Dr. Amy Cohn and The Dangers of Flavor

“Why are flavored products so exciting to young people? What sort of psychological and cognitive factors, make young people want to use these flavored tobacco products more than regular tobacco flavored products?”

This is how Dr. Amy Cohn, associate professor of pediatrics at the OU College of Medicine and faculty member at the Oklahoma Tobacco Research Center, describes her area of study.

Her goal is to understand the strategies that Big Tobacco uses to hook young people onto their products, creating lifetime customers and casualties. She has discerned that having sweet, fruity and minty flavors make the products feel more familiar to young people and provide a kid-friendly stepping stone toward tobacco use.

The use of flavors has been an effective tactic by Big Tobacco for decades. Previous regulations have been put in place to protect youth from tobacco by restricting flavors, first in the Family Smoking Prevention and Tobacco Control Act, passed by Congress in 2009, which banned the sale of flavored cigarette products — except for menthol. More recently, in January 2020, the FDA announced a ban of flavored vaping cartridges in an effort to curb the youth vaping epidemic. The new regulation comes with loopholes already being exploited by the tobacco industry, including – once again – the ban’s exception of menthol.

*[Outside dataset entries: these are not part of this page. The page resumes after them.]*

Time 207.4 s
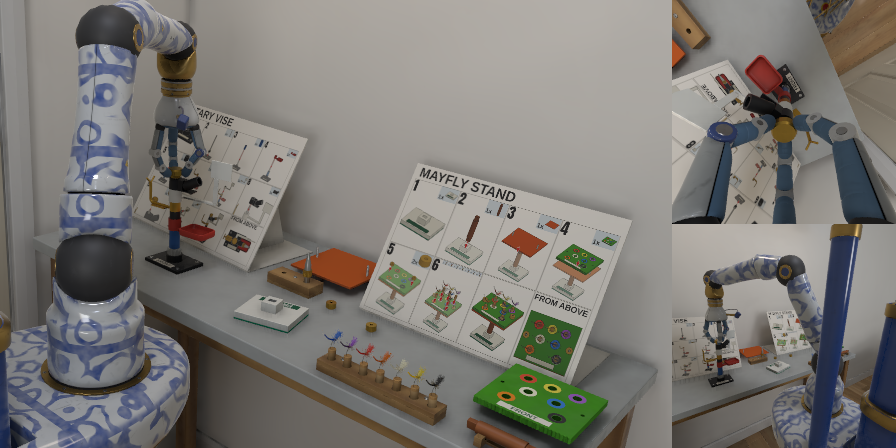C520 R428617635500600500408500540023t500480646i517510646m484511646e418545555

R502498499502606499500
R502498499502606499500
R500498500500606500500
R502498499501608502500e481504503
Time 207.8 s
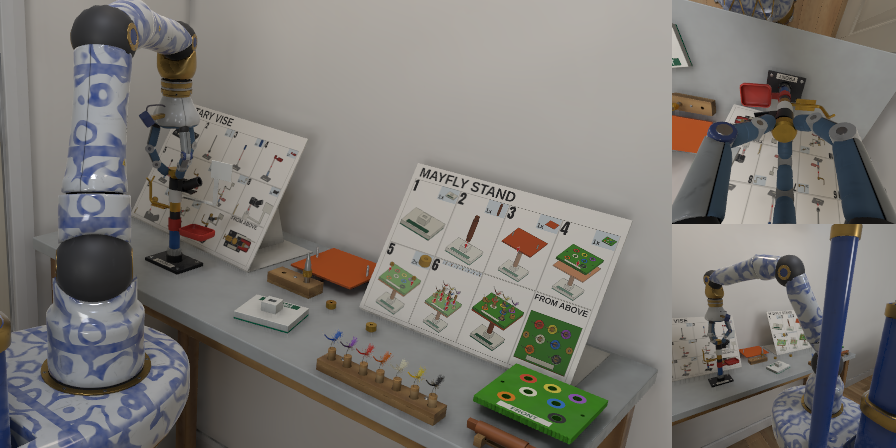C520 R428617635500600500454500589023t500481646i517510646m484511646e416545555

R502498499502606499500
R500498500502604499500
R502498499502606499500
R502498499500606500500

Research shows that youth and young adult smokers have an easier time smoking menthol than regular tobacco products because it masks the harsh flavor. “That minty cooling sensation, quote unquote, makes the medicine go down easier,” Cohn said.

According to a 2019 study published in the American Journal of Preventative Medicine, more than 2 out of 5 — 43.2% — said the first cigarette they smoked was menthol. And 42% of respondents named a menthol brand as their regular brand. It’s not as if only five or 10 percent of young people who started smoking start with a menthol cigarette, it’s almost half of them stresses Cohn.

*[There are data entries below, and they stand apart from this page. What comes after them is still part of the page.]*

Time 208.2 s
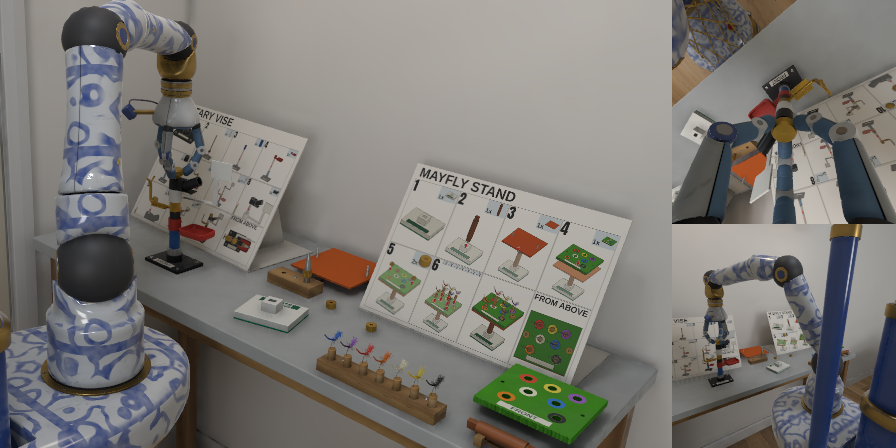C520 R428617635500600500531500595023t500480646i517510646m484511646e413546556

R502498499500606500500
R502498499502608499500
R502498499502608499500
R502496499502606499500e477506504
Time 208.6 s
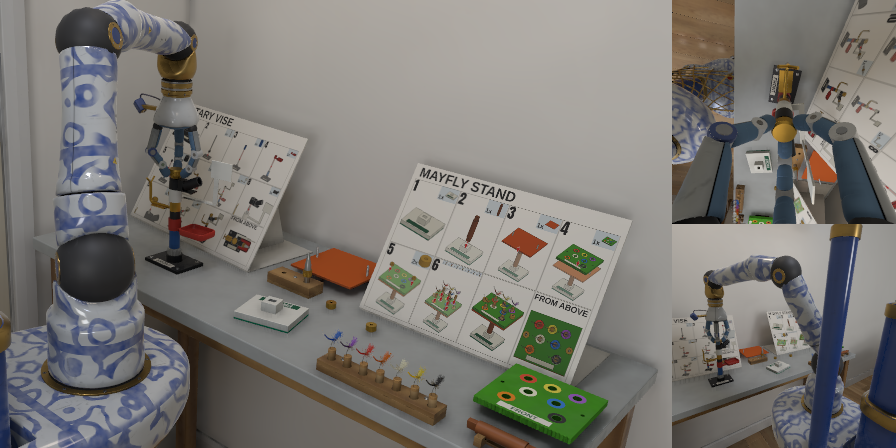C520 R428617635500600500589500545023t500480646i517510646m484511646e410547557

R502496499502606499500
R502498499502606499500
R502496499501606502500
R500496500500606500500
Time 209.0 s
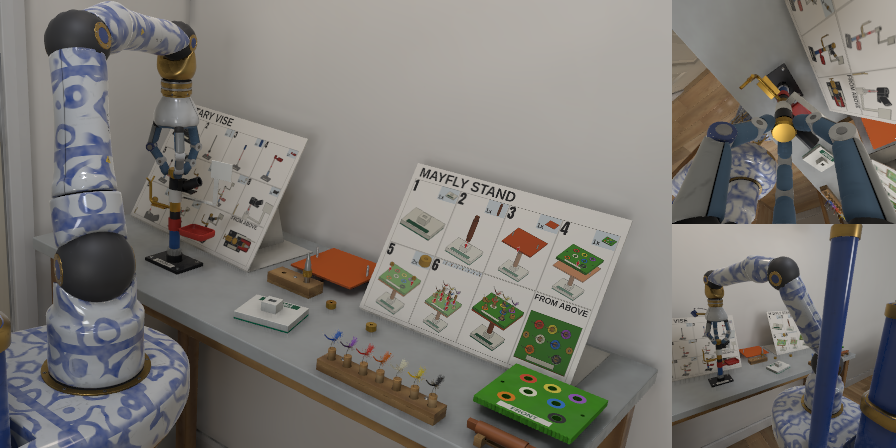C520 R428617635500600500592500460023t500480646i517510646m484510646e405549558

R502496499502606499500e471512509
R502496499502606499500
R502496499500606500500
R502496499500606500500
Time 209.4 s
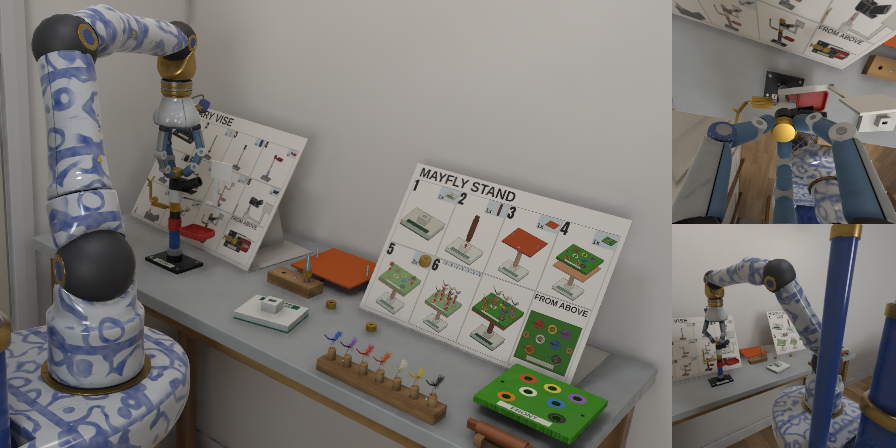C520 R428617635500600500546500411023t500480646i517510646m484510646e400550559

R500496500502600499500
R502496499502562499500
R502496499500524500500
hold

Kids are unaware of how serious addiction can be, she says, and she would make sure they know that vapes and other flavored tobacco products still contain nicotine.

“I think young people don’t realize, because they’re young, that it will make it harder for them to quit when they get older. So what we’ve found in a lot of research is that young people will say, ‘Oh, I’ll quit later, I’ll quit later, I’m just experimenting now,’ but by the time they want to quit, they’re older, they have more deeply entrenched habits and they’re addicted to nicotine. So nicotine is an important piece of awareness that young people should know about.”

Cohn cautions that while research on e-cigarettes has revealed that they may be less harmful than cigarettes, that doesn’t make them harmless. Contrary to what many young people believe, the vapor produced from e-cigarettes is not water droplets – it is an aerosol composed of poisonous and addictive chemicals. But the products are engineered to make the habit hard to break.

“Tobacco companies want to get you hooked on their products. So, whenever you use their product, they want to make you a repeat customer,” Cohn said. “They do that by putting nicotine in their products and making their packaging colorful and bright. So, your destiny is out of your hands once you start.”

Dr. Cohn’s research shows that, in addition to youth and young adults, tobacco companies have historically targeted African American, Hispanic and female demographics. Cohn describes a diversity of tactics: advertising in community-specific magazines, marketing flavored tobacco products at much higher rates in African American neighborhoods and lobbying to reduce tobacco control policies.

Dr. Cohn goes on to share that research shows that 80% of African American smokers prefer menthol cigarettes and menthol makes up about 30% of the market share of cigarettes. This health disparity and large market share are reasons why public health advocates are calling that menthol no longer be exempt from these flavored tobacco bans.

But the idea of menthol ban is not unanimous among community advocates. Cohn says some view a menthol ban as racist community control that limits the choices of African Americans. But others insist that continuing to allow menthol tobacco products adversely impacts the health of African Americans.

As Dr. Phil Gardiner of the African American Tobacco Control Leadership Council puts it, “Menthol makes the poison go down easier.”

Dr. Cohn would agree, saying, “I believe that a menthol ban will have a positive impact on those groups who disproportionately use menthol cigarettes.”

Cohn encourages tobacco control advocates not to lose sight of other insidious Big Tobacco strategies while tackling the e-cigarette epidemic.

“As we continue to kind of look over at e-cigarettes, I don’t want us to forget that menthol cigarettes are looming in the corner, and we should not give up the fight on focusing on those products,” she said. “I think personally the tobacco companies are benefiting from the fact that we aren’t focusing on menthol.”